Let us not forget that it is necessary to enable packet forwarding on the server:
echo 1 > /proc/sys/net/ipv4/ip_forward
Neither do I have to mask my IP address to enable traffic back because the networks I will access do not have to know the route back if I use my real private IP. Well, it gives me a certain anonymity:
iptables -t nat -A POSTROUTING -s 10.8.0.2 -o eth0 -j MASQUERADE
Finally, I will only activate the tunnel on demand so I delete all the startup scripts:
update-rc.d -f openvpn remove
And with this I have finished configuring the server. I can open the OpenVPN service with the command 'openvpn --config /etc/openvpn/server.conf &' or create a junk script like the following:
case "$Code: Select1" in
/bin/echo 1 > /proc/sys/net/ipv4/ip_forward
/usr/sbin/openvpn --config /etc/openvpn/server.conf &
/sbin/iptables -t nat -A POSTROUTING -s 10.8.0.2 -o eth0 -j MASQUERADE
/bin/echo 0 > /proc/sys/net/ipv4/ip_forward
/sbin/iptables -t nat -F
/sbin/iptables -t nat -X
echo "Uso: ovpn|start|stop"
As you see when lifting the tunnel will also the virtual device:
ps -ef | grep openvpn
root 5976 1 0 12:39 ? 00:00:01 /usr/sbin/openvpn --config /etc/openvpn/server.conf
tun0 Link encap:UNSPEC HWaddr 00-00-00-00-00-00-00-00-00-00-00-00-00-00-00-00
inet addr:10.8.0.1 P-t-P:10.8.0.2 Mask:255.255.255.255
UP POINTOPOINT RUNNING NOARP MULTICAST MTU:1500 Metric:1
RX packets:9523 errors:0 dropped:0 overruns:0 frame:0
TX packets:10414 errors:0 dropped:0 overruns:0 carrier:0
RX bytes:1156752 (1.1 MB) TX bytes:4833017 (4.8 MB)
Now I only have to configure the OpenVPN client on my laptop.
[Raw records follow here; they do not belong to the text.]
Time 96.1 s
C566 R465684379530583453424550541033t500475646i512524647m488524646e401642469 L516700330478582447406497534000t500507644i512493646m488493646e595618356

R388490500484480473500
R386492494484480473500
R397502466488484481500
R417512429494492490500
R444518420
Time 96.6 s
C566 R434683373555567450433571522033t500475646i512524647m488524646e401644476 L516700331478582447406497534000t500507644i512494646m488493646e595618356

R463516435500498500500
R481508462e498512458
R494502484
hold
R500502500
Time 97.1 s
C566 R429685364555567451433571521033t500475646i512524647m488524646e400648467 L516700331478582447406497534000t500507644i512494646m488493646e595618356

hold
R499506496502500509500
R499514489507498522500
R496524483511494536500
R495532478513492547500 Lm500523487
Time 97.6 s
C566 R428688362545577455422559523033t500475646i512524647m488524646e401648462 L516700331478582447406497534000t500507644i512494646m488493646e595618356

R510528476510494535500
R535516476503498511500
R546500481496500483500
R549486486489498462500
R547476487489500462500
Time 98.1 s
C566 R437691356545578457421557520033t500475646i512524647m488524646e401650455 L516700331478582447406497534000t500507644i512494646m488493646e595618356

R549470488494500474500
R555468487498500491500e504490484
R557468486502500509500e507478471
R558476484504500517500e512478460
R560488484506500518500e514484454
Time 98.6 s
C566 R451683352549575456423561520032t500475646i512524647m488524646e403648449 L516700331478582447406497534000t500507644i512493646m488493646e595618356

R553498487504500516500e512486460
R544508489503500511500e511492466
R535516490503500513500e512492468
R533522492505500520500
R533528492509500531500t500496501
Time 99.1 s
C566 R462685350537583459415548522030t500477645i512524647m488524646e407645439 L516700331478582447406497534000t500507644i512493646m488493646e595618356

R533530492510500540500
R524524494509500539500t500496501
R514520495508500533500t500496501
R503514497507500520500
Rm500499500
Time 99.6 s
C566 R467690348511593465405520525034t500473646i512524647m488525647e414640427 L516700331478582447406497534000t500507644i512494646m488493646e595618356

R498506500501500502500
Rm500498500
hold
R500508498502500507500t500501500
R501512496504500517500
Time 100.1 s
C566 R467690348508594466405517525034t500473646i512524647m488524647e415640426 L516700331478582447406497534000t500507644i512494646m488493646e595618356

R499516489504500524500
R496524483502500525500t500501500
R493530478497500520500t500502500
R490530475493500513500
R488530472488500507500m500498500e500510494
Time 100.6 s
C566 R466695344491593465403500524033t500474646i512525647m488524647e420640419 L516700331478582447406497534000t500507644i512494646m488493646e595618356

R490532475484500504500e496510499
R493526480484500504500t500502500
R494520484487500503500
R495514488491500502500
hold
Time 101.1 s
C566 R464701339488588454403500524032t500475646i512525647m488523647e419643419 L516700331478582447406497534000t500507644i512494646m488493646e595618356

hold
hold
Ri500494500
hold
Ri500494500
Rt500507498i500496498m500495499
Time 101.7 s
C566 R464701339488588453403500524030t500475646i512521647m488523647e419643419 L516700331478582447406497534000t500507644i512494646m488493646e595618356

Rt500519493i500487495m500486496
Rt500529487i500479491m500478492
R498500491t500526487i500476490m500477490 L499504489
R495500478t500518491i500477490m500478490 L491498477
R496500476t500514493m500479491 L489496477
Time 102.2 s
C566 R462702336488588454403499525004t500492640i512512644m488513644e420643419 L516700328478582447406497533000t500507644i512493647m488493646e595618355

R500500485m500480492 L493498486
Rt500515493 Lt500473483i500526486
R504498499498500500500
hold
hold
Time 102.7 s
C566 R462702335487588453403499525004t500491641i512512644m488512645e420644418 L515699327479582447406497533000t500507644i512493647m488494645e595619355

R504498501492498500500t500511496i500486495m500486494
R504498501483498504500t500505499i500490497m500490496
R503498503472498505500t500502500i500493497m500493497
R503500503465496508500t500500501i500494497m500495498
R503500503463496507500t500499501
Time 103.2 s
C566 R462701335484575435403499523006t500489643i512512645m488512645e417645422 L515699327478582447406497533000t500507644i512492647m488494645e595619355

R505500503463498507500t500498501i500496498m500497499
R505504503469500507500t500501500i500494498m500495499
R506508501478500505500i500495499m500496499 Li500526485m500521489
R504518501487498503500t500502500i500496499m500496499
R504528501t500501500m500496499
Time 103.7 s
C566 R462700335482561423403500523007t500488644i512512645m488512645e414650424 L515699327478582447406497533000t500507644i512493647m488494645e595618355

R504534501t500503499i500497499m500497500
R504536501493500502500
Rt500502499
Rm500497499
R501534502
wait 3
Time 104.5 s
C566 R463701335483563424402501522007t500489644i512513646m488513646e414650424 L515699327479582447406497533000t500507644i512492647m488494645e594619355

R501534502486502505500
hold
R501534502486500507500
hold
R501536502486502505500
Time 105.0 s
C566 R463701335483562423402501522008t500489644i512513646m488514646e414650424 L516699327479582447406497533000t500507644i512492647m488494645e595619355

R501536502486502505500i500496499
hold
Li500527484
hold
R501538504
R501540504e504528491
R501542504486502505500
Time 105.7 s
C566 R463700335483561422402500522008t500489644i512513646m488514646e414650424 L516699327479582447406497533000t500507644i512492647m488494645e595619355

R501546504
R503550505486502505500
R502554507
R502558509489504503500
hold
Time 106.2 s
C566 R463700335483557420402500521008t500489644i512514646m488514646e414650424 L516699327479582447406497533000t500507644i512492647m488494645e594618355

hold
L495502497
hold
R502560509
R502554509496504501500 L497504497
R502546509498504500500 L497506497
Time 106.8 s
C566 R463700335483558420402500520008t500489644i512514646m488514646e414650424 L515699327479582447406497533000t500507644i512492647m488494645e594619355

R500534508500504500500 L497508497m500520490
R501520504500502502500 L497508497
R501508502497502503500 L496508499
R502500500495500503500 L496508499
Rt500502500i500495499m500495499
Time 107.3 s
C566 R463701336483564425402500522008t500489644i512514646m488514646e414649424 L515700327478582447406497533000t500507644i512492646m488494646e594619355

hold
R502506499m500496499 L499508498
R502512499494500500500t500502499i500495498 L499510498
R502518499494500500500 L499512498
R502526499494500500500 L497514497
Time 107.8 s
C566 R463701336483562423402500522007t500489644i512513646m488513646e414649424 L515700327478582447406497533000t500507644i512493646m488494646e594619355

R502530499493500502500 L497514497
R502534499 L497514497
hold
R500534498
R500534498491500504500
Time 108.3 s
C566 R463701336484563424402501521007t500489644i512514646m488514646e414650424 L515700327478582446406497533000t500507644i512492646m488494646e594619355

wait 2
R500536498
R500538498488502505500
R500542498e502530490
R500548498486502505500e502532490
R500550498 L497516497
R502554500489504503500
To do this I create the file pivoting.ovpn in C: \ Program Files (x86) \ OpenVPN \ config with the following configuration:
ifconfig 10.8.0.2 10.8.0.1
secret "C:\\Program Files (x86)\\OpenVPN\\config\\secret.key"
dhcp-option DNS 192.168.2.36
route 192.168.3.0 255.255.255.0 10.8.0.1
Note that I add a DNS to my choice and the path of the server network (192.168.3.0/24) for my Windows client to properly route the packets.
To finish I check that I reach the virtual interface of the tunnel and to a computer of the VLAN of servers:
C: \ Users \ vmotos> ping -n 1 10.8.0.1
Pinging 10.8.0.1 with 32 bytes of data:
Response from 10.8.0.1: bytes = 32 time = 1ms TTL = 64
Statistics of ping to 10.8.0.1:
Packages: sent = 1, received = 1, lost = 0
Approximate round trip times in milliseconds:
Minimum = 1ms, Maximum = 1ms, Average = 1ms
C: \ Users \ mado> tracert 192.168.3.12
Draw at 10.20.16.12 on paths with a maximum of 30 jumps.
1 1 ms 1 ms 1 ms SERVER 10.8.0.1
2 6 ms 2 ms 2 ms 192.168.2.1
3 2 ms 2 ms 2 ms 192.168.3.12
And that's it! I am already pivoting through the monitoring server through the VPN tunnel.
that the server in this example is legally managed. If we compromise a server, we obtain access as root and we want to use openvpn for vpn pivoting, we must also think about using some rootkit or other techniques to hide at least the virtual interface and the process.